Initially for July 1999, the game had ranked No. 19 as the best-selling PC game of the month, as tracked by PC Data in the US. NPD Techworld, the firm that bought out PC Data and also tracked sales in the US, reported 76,189 units sold of the game by December 2002 in the US. Overseas in the UK, the game fared better, and debuted as the No. 1 best-selling PC game for the month of September, as tracked by ELSPA. It would sink to No. 6 in October and slightly rise to No. 5 in November before leaving the charts completely.

Kingpin was nominated for PC PowerPlays "Best Music" and "Best Firstperson[sic] Shooter (Single Player)" awards, both of which went to Half-Life. Kingpin was also a runner-up in PC Formats "Best Shoot 'em Up Game" and Levels "First Person Shooter" categories, which was ultimately won by Quake III Arena and Aliens vs. Predator respectively.

Aggregate score
| Aggregator | Score |
|---|---|
| GameRankings | 78% |

Review scores
| Publication | Score |
|---|---|
| CNET Gamecenter | 8/10 |
| Computer Games Strategy Plus | 2.5/5 |
| Computer Gaming World | 4/5 |
| Computer and Video Games | 5/5 |
| Edge | 8/10 |
| GamePro | 2/5 |
| GameRevolution | B− |
| GameSpot | 7.3/10 |
| IGN | 8.3/10 |
| Next Generation | 3/5 |
| PC Accelerator | 7/10 |
| PC Gamer (UK) | 90% |
| PC Gamer (US) | 53% |
| PC PowerPlay | 86% |
| PC Zone | 92% |
| Entertainment Weekly | (Adults) B (Kids) F |

==Legacy and Kingpin: Reloaded==
Multiplayer for Kingpin was previously hosted on both heat.net and Mplayer.com in the late 1990s and early 2000s. Afterwards, multiplayer was hosted on Gamespy Arcade. Once Gamespy dissolved in 2014, the multiplayer was shifted to be primarily ran by an online fan community at kingpin.info which contains a large archival library of downloads and active servers.

Kingpin would prove to be Xatrix's last game; on the day that Kingpin shipped, Xatrix Entertainment ceased to exist. Many of their team reformed later to create Gray Matter Studios.
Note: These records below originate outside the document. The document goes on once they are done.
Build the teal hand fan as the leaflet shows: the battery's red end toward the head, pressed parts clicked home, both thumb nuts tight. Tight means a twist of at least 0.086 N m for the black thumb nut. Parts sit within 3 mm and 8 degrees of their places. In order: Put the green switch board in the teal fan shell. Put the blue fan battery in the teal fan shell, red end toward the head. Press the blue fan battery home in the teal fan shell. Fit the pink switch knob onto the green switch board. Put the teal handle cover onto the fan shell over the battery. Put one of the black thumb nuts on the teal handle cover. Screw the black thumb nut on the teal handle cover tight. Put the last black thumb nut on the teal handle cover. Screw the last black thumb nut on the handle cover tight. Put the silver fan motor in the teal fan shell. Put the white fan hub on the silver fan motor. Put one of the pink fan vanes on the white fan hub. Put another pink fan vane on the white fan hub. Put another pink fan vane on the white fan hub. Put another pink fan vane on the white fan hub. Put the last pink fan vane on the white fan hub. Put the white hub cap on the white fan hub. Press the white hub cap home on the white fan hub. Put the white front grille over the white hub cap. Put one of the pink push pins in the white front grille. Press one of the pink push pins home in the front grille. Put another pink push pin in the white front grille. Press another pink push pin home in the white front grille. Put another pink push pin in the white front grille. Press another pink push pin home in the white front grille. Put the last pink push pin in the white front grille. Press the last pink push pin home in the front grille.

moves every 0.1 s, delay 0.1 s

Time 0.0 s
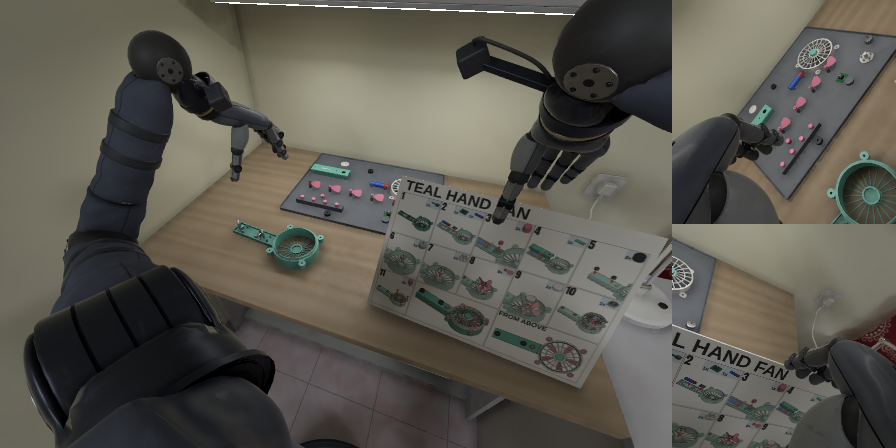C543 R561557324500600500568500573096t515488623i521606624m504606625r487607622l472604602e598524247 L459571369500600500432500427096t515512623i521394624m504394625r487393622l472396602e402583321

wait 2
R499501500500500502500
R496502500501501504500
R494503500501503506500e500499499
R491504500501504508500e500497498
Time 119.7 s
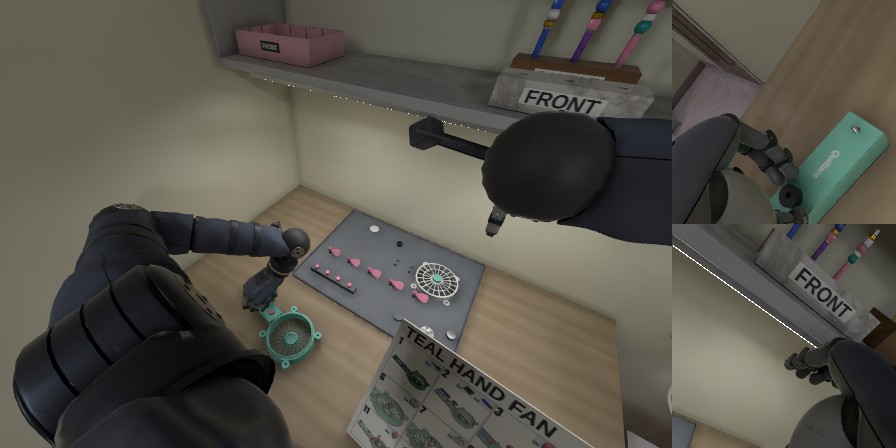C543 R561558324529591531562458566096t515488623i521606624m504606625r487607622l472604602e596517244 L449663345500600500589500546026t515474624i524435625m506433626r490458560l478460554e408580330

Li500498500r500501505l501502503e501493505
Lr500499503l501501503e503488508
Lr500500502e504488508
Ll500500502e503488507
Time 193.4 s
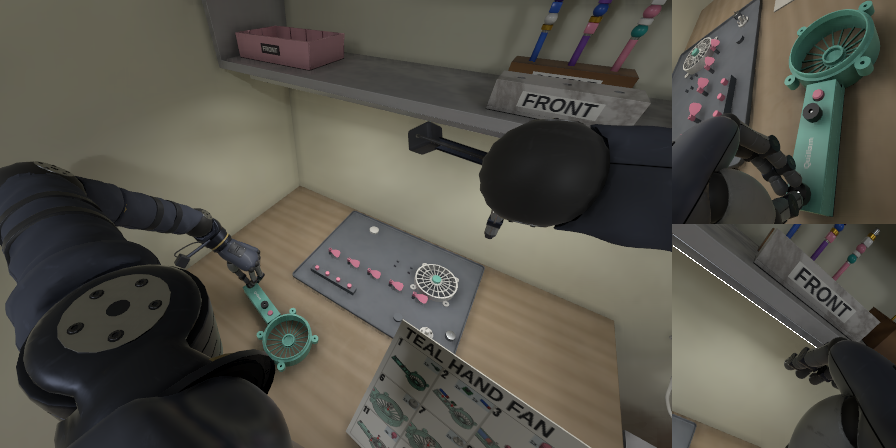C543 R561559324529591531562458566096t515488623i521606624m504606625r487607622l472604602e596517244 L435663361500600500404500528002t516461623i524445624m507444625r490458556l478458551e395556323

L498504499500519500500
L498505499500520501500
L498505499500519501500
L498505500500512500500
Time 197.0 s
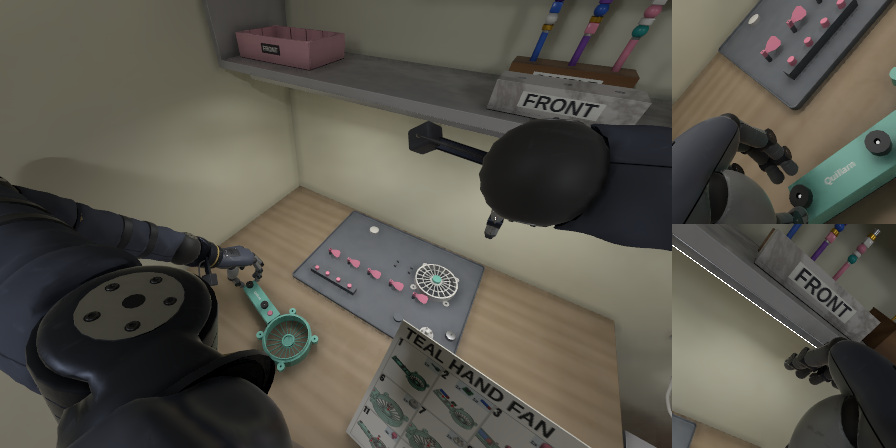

A sequel to Kingpin was in production at Interplay in 2004 for the PC and Xbox with a 2005 release date, but nothing came of the project.

In 2014, the long-thought lost source code and publishing rights for Kingpin was questioned by Slipgate Studios' Frederik Schreiber. In 2016, Herve Caen responded, and confirmed that Interplay still held the rights to the game, but did not mention the source code. These two interactions would ultimately manifest in a remastering of the game by 3D Realms (where Schreiber would later work for), announced in January 2020 as Kingpin: Reloaded. Initially set to be released later that same year, the missing source code required the developers to ultimately reverse engineer the original game, resulting in a delay. Kingpin: Reloaded was eventually released on December 5, 2023 for PC, while release dates for other platforms remained unannounced.